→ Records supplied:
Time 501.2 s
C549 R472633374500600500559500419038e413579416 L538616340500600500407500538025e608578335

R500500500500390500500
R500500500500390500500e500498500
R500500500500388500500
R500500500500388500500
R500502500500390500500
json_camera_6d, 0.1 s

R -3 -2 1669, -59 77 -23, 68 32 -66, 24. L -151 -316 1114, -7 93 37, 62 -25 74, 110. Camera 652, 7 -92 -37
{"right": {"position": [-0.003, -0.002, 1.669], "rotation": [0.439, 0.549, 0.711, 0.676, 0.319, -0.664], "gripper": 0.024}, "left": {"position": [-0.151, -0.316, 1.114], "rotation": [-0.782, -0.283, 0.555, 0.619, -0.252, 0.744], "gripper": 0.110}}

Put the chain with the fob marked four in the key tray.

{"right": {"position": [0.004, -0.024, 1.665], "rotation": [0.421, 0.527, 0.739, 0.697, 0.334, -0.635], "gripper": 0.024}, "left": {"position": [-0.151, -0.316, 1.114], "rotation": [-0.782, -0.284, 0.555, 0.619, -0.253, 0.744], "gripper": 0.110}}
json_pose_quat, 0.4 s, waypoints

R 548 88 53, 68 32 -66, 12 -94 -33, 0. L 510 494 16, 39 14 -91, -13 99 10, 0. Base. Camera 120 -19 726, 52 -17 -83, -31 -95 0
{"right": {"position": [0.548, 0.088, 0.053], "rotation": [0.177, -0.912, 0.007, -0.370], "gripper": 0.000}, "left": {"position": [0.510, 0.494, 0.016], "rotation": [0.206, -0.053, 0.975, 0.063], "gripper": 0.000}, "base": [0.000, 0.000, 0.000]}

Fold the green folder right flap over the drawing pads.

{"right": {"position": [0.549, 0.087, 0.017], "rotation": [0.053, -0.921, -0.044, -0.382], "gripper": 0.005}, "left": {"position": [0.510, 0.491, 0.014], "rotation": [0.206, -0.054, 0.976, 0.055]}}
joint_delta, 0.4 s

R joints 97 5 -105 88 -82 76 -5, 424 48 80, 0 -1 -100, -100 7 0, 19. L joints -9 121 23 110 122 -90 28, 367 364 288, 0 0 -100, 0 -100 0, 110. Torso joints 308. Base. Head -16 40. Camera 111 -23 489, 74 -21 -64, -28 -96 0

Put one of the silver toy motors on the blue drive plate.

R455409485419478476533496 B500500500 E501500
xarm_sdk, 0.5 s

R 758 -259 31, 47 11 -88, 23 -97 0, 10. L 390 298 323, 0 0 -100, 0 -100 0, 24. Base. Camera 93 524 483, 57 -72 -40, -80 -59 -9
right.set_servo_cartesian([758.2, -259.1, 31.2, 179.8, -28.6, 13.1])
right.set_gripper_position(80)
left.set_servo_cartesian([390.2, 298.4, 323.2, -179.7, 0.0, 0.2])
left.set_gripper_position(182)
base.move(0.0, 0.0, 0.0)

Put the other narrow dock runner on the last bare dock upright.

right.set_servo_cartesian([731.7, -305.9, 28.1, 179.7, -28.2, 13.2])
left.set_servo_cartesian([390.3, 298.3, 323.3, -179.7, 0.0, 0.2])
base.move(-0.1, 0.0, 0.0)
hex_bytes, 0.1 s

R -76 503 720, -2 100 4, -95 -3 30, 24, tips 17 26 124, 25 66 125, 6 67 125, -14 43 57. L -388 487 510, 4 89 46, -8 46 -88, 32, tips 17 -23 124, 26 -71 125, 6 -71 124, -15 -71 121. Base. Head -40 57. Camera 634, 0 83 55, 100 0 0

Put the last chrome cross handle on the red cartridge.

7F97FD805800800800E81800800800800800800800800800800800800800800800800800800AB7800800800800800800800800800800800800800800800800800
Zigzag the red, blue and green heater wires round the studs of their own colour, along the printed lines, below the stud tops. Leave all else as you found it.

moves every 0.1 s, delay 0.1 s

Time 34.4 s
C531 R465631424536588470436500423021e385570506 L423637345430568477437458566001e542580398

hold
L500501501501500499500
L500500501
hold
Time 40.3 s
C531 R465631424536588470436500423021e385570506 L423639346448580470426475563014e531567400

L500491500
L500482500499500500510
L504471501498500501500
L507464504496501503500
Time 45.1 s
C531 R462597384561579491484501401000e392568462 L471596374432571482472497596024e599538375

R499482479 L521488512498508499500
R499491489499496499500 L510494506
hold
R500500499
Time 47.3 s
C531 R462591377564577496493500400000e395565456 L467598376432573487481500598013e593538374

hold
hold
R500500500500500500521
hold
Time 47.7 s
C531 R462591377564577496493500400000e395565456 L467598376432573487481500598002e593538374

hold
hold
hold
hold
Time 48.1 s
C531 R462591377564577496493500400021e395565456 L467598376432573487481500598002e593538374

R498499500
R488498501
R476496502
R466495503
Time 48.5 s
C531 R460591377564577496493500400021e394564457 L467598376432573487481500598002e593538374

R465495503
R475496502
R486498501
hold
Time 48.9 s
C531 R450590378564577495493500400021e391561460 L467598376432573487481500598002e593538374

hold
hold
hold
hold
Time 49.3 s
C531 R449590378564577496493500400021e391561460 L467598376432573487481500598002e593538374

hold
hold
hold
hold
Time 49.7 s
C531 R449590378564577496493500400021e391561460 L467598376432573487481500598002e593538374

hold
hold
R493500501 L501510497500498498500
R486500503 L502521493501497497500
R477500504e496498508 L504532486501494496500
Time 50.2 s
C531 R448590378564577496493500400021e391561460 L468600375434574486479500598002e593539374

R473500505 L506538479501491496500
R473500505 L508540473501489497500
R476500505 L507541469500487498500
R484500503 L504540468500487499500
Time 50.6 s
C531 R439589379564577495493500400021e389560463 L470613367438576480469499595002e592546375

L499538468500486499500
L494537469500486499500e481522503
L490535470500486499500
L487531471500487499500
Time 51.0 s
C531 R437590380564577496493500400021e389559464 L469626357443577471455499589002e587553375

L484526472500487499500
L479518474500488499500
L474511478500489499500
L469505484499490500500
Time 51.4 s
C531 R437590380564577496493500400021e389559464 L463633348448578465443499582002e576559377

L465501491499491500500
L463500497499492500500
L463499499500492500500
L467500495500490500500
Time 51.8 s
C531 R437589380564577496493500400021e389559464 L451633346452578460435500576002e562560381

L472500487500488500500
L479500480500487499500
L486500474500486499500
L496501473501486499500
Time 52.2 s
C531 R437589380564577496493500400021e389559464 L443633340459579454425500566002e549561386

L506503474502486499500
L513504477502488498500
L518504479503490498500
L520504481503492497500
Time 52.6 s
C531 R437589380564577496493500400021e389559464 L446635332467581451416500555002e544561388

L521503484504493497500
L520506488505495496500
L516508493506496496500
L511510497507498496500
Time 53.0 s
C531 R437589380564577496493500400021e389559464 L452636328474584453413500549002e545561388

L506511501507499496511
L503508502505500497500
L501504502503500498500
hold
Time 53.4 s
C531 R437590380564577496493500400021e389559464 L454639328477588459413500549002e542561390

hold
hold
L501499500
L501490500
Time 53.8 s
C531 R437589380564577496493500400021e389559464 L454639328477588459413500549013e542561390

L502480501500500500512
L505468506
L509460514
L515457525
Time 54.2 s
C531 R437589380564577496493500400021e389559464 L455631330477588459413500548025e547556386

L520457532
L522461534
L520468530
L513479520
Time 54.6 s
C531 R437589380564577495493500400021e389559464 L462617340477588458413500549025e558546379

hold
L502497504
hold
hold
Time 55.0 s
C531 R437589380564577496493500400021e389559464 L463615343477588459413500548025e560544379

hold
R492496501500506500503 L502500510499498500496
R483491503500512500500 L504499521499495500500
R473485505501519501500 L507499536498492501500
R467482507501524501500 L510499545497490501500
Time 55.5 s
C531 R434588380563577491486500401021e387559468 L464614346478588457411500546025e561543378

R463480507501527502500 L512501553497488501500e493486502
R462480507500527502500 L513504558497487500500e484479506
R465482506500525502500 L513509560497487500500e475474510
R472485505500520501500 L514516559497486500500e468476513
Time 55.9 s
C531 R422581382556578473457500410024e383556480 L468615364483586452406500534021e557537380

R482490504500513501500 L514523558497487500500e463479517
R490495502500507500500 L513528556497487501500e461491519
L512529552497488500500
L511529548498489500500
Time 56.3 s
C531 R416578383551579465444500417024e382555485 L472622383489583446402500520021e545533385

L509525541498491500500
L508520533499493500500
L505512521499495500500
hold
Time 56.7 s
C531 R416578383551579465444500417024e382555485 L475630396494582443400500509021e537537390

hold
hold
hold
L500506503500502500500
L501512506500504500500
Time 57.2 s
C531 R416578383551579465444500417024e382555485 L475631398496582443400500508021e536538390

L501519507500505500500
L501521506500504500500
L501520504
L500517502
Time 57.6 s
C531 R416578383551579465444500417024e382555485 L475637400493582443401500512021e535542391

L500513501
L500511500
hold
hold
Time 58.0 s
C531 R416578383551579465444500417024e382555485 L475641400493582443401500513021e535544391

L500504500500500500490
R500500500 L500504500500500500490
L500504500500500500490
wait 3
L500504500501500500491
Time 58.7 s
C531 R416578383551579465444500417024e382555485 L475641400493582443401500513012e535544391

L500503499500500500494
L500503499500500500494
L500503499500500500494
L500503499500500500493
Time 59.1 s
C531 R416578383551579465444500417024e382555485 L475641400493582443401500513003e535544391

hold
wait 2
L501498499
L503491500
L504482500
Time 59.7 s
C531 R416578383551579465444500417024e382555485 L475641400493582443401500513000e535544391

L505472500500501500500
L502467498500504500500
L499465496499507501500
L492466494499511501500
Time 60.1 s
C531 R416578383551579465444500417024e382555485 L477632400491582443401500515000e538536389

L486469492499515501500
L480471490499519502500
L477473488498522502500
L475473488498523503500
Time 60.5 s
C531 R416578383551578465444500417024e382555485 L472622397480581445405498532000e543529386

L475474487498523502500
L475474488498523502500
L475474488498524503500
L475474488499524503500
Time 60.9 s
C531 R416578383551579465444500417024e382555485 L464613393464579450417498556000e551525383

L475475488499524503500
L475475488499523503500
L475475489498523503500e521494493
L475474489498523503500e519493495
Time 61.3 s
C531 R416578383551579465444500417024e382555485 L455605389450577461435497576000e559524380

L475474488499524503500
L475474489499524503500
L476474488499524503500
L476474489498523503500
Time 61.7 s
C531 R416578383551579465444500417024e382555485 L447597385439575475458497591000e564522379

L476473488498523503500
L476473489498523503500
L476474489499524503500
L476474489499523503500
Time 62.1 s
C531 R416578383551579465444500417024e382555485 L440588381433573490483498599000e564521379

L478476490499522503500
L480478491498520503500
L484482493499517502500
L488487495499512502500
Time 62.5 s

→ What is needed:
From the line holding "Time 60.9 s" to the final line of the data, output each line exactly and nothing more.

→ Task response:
Time 60.9 s
C531 R416578383551579465444500417024e382555485 L464613393464579450417498556000e551525383

L475475488499524503500
L475475488499523503500
L475475489498523503500e521494493
L475474489498523503500e519493495
Time 61.3 s
C531 R416578383551579465444500417024e382555485 L455605389450577461435497576000e559524380

L475474488499524503500
L475474489499524503500
L476474488499524503500
L476474489498523503500
Time 61.7 s
C531 R416578383551579465444500417024e382555485 L447597385439575475458497591000e564522379

L476473488498523503500
L476473489498523503500
L476474489499524503500
L476474489499523503500
Time 62.1 s
C531 R416578383551579465444500417024e382555485 L440588381433573490483498599000e564521379

L478476490499522503500
L480478491498520503500
L484482493499517502500
L488487495499512502500
Time 62.5 s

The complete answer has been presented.